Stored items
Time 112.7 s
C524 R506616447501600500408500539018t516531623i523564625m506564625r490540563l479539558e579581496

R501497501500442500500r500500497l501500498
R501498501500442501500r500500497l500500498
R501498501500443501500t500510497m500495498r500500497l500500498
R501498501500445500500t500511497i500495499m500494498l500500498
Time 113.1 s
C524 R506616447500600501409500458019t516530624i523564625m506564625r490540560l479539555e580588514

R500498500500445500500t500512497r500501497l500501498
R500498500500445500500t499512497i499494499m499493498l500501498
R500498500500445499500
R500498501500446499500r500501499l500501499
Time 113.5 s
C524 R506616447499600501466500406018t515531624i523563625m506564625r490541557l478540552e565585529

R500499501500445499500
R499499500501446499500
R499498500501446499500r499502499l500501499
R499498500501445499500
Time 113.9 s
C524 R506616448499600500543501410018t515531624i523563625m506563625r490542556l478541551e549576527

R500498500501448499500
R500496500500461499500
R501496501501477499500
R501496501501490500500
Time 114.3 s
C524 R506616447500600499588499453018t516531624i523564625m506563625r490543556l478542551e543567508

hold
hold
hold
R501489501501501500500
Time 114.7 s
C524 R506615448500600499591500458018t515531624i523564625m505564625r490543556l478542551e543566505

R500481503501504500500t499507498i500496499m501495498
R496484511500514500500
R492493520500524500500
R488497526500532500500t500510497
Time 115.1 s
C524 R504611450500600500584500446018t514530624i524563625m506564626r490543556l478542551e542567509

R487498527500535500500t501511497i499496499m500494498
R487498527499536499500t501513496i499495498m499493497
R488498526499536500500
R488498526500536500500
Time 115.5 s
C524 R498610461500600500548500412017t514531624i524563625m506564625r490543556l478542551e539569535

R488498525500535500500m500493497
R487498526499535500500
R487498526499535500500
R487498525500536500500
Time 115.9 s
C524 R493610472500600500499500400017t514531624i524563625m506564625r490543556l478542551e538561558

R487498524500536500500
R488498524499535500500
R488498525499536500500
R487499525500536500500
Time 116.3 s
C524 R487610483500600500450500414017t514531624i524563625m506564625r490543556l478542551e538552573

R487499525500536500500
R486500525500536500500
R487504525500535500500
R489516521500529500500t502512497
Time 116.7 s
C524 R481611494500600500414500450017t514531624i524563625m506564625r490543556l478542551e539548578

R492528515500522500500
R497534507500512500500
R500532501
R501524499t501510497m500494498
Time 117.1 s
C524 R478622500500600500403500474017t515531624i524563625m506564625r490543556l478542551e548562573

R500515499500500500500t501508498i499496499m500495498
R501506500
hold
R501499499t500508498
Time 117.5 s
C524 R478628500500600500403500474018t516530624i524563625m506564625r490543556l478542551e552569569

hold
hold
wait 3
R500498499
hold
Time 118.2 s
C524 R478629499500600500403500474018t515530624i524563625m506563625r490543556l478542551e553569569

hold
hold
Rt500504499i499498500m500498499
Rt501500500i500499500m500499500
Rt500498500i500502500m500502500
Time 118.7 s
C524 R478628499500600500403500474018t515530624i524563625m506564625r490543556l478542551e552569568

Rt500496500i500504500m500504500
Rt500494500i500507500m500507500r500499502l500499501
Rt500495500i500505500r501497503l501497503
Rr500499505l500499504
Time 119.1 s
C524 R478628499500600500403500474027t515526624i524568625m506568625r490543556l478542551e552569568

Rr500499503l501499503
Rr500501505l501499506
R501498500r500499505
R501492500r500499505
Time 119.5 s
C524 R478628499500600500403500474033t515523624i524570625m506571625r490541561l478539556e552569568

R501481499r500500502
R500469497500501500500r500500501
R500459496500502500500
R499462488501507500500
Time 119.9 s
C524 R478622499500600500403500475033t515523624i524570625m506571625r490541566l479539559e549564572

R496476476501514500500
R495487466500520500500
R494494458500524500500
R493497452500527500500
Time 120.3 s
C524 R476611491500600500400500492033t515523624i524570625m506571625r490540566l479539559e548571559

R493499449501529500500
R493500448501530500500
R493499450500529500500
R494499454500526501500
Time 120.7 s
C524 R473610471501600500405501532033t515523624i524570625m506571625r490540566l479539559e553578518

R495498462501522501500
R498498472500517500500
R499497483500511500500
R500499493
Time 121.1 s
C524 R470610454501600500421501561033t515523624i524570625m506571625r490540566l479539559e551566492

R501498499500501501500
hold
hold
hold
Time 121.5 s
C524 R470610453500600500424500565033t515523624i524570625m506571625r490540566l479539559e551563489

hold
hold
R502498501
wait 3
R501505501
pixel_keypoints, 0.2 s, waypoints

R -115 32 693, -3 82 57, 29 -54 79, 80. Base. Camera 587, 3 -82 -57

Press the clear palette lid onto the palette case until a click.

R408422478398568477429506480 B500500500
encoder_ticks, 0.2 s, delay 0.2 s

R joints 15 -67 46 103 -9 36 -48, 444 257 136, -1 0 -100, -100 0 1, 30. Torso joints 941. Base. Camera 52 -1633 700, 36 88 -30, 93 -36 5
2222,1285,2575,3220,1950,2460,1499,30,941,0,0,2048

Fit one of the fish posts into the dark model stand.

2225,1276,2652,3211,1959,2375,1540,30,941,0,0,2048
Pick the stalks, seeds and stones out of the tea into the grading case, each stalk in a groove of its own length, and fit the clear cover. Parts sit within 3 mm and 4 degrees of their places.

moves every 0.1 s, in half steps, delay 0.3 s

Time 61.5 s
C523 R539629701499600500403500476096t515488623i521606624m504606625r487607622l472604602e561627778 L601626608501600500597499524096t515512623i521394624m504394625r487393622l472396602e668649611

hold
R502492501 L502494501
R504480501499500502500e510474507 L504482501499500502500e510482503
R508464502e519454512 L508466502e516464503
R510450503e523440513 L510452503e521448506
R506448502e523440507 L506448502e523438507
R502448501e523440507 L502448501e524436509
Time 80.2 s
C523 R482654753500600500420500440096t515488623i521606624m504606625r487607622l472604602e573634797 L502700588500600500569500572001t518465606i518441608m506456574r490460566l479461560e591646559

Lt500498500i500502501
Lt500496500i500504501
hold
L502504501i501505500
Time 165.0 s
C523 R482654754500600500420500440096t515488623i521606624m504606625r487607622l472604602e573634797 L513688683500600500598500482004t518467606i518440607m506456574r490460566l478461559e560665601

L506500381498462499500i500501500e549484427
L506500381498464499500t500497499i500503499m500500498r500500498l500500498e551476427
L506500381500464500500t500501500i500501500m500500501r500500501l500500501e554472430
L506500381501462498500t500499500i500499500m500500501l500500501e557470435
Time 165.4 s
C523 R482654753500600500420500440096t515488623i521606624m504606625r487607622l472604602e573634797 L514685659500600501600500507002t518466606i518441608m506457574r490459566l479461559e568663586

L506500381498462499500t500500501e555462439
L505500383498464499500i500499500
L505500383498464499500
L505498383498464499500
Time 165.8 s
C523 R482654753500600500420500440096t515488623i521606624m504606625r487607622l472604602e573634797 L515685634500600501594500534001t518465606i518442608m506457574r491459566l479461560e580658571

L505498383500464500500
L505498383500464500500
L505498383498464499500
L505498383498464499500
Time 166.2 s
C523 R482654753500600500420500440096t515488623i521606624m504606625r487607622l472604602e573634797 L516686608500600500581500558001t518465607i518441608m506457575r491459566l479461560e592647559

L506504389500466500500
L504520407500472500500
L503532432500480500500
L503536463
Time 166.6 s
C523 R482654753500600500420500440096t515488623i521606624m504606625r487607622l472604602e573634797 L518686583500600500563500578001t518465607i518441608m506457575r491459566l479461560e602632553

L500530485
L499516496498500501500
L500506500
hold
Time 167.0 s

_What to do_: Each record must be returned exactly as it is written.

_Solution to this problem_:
Time 112.7 s
C524 R506616447501600500408500539018t516531623i523564625m506564625r490540563l479539558e579581496

R501497501500442500500r500500497l501500498
R501498501500442501500r500500497l500500498
R501498501500443501500t500510497m500495498r500500497l500500498
R501498501500445500500t500511497i500495499m500494498l500500498
Time 113.1 s
C524 R506616447500600501409500458019t516530624i523564625m506564625r490540560l479539555e580588514

R500498500500445500500t500512497r500501497l500501498
R500498500500445500500t499512497i499494499m499493498l500501498
R500498500500445499500
R500498501500446499500r500501499l500501499
Time 113.5 s
C524 R506616447499600501466500406018t515531624i523563625m506564625r490541557l478540552e565585529

R500499501500445499500
R499499500501446499500
R499498500501446499500r499502499l500501499
R499498500501445499500
Time 113.9 s
C524 R506616448499600500543501410018t515531624i523563625m506563625r490542556l478541551e549576527

R500498500501448499500
R500496500500461499500
R501496501501477499500
R501496501501490500500
Time 114.3 s
C524 R506616447500600499588499453018t516531624i523564625m506563625r490543556l478542551e543567508

hold
hold
hold
R501489501501501500500
Time 114.7 s
C524 R506615448500600499591500458018t515531624i523564625m505564625r490543556l478542551e543566505

R500481503501504500500t499507498i500496499m501495498
R496484511500514500500
R492493520500524500500
R488497526500532500500t500510497
Time 115.1 s
C524 R504611450500600500584500446018t514530624i524563625m506564626r490543556l478542551e542567509

R487498527500535500500t501511497i499496499m500494498
R487498527499536499500t501513496i499495498m499493497
R488498526499536500500
R488498526500536500500
Time 115.5 s
C524 R498610461500600500548500412017t514531624i524563625m506564625r490543556l478542551e539569535

R488498525500535500500m500493497
R487498526499535500500
R487498526499535500500
R487498525500536500500
Time 115.9 s
C524 R493610472500600500499500400017t514531624i524563625m506564625r490543556l478542551e538561558

R487498524500536500500
R488498524499535500500
R488498525499536500500
R487499525500536500500
Time 116.3 s
C524 R487610483500600500450500414017t514531624i524563625m506564625r490543556l478542551e538552573

R487499525500536500500
R486500525500536500500
R487504525500535500500
R489516521500529500500t502512497
Time 116.7 s
C524 R481611494500600500414500450017t514531624i524563625m506564625r490543556l478542551e539548578

R492528515500522500500
R497534507500512500500
R500532501
R501524499t501510497m500494498
Time 117.1 s
C524 R478622500500600500403500474017t515531624i524563625m506564625r490543556l478542551e548562573

R500515499500500500500t501508498i499496499m500495498
R501506500
hold
R501499499t500508498
Time 117.5 s
C524 R478628500500600500403500474018t516530624i524563625m506564625r490543556l478542551e552569569

hold
hold
wait 3
R500498499
hold
Time 118.2 s
C524 R478629499500600500403500474018t515530624i524563625m506563625r490543556l478542551e553569569

hold
hold
Rt500504499i499498500m500498499
Rt501500500i500499500m500499500
Rt500498500i500502500m500502500
Time 118.7 s
C524 R478628499500600500403500474018t515530624i524563625m506564625r490543556l478542551e552569568

Rt500496500i500504500m500504500
Rt500494500i500507500m500507500r500499502l500499501
Rt500495500i500505500r501497503l501497503
Rr500499505l500499504
Time 119.1 s
C524 R478628499500600500403500474027t515526624i524568625m506568625r490543556l478542551e552569568

Rr500499503l501499503
Rr500501505l501499506
R501498500r500499505
R501492500r500499505
Time 119.5 s
C524 R478628499500600500403500474033t515523624i524570625m506571625r490541561l478539556e552569568

R501481499r500500502
R500469497500501500500r500500501
R500459496500502500500
R499462488501507500500
Time 119.9 s
C524 R478622499500600500403500475033t515523624i524570625m506571625r490541566l479539559e549564572

R496476476501514500500
R495487466500520500500
R494494458500524500500
R493497452500527500500
Time 120.3 s
C524 R476611491500600500400500492033t515523624i524570625m506571625r490540566l479539559e548571559

R493499449501529500500
R493500448501530500500
R493499450500529500500
R494499454500526501500
Time 120.7 s
C524 R473610471501600500405501532033t515523624i524570625m506571625r490540566l479539559e553578518

R495498462501522501500
R498498472500517500500
R499497483500511500500
R500499493
Time 121.1 s
C524 R470610454501600500421501561033t515523624i524570625m506571625r490540566l479539559e551566492

R501498499500501501500
hold
hold
hold
Time 121.5 s
C524 R470610453500600500424500565033t515523624i524570625m506571625r490540566l479539559e551563489

hold
hold
R502498501
wait 3
R501505501
pixel_keypoints, 0.2 s, waypoints

R -115 32 693, -3 82 57, 29 -54 79, 80. Base. Camera 587, 3 -82 -57

Press the clear palette lid onto the palette case until a click.

R408422478398568477429506480 B500500500
encoder_ticks, 0.2 s, delay 0.2 s

R joints 15 -67 46 103 -9 36 -48, 444 257 136, -1 0 -100, -100 0 1, 30. Torso joints 941. Base. Camera 52 -1633 700, 36 88 -30, 93 -36 5
2222,1285,2575,3220,1950,2460,1499,30,941,0,0,2048

Fit one of the fish posts into the dark model stand.

2225,1276,2652,3211,1959,2375,1540,30,941,0,0,2048
Pick the stalks, seeds and stones out of the tea into the grading case, each stalk in a groove of its own length, and fit the clear cover. Parts sit within 3 mm and 4 degrees of their places.

moves every 0.1 s, in half steps, delay 0.3 s

Time 61.5 s
C523 R539629701499600500403500476096t515488623i521606624m504606625r487607622l472604602e561627778 L601626608501600500597499524096t515512623i521394624m504394625r487393622l472396602e668649611

hold
R502492501 L502494501
R504480501499500502500e510474507 L504482501499500502500e510482503
R508464502e519454512 L508466502e516464503
R510450503e523440513 L510452503e521448506
R506448502e523440507 L506448502e523438507
R502448501e523440507 L502448501e524436509
Time 80.2 s
C523 R482654753500600500420500440096t515488623i521606624m504606625r487607622l472604602e573634797 L502700588500600500569500572001t518465606i518441608m506456574r490460566l479461560e591646559

Lt500498500i500502501
Lt500496500i500504501
hold
L502504501i501505500
Time 165.0 s
C523 R482654754500600500420500440096t515488623i521606624m504606625r487607622l472604602e573634797 L513688683500600500598500482004t518467606i518440607m506456574r490460566l478461559e560665601

L506500381498462499500i500501500e549484427
L506500381498464499500t500497499i500503499m500500498r500500498l500500498e551476427
L506500381500464500500t500501500i500501500m500500501r500500501l500500501e554472430
L506500381501462498500t500499500i500499500m500500501l500500501e557470435
Time 165.4 s
C523 R482654753500600500420500440096t515488623i521606624m504606625r487607622l472604602e573634797 L514685659500600501600500507002t518466606i518441608m506457574r490459566l479461559e568663586

L506500381498462499500t500500501e555462439
L505500383498464499500i500499500
L505500383498464499500
L505498383498464499500
Time 165.8 s
C523 R482654753500600500420500440096t515488623i521606624m504606625r487607622l472604602e573634797 L515685634500600501594500534001t518465606i518442608m506457574r491459566l479461560e580658571

L505498383500464500500
L505498383500464500500
L505498383498464499500
L505498383498464499500
Time 166.2 s
C523 R482654753500600500420500440096t515488623i521606624m504606625r487607622l472604602e573634797 L516686608500600500581500558001t518465607i518441608m506457575r491459566l479461560e592647559

L506504389500466500500
L504520407500472500500
L503532432500480500500
L503536463
Time 166.6 s
C523 R482654753500600500420500440096t515488623i521606624m504606625r487607622l472604602e573634797 L518686583500600500563500578001t518465607i518441608m506457575r491459566l479461560e602632553

L500530485
L499516496498500501500
L500506500
hold
Time 167.0 s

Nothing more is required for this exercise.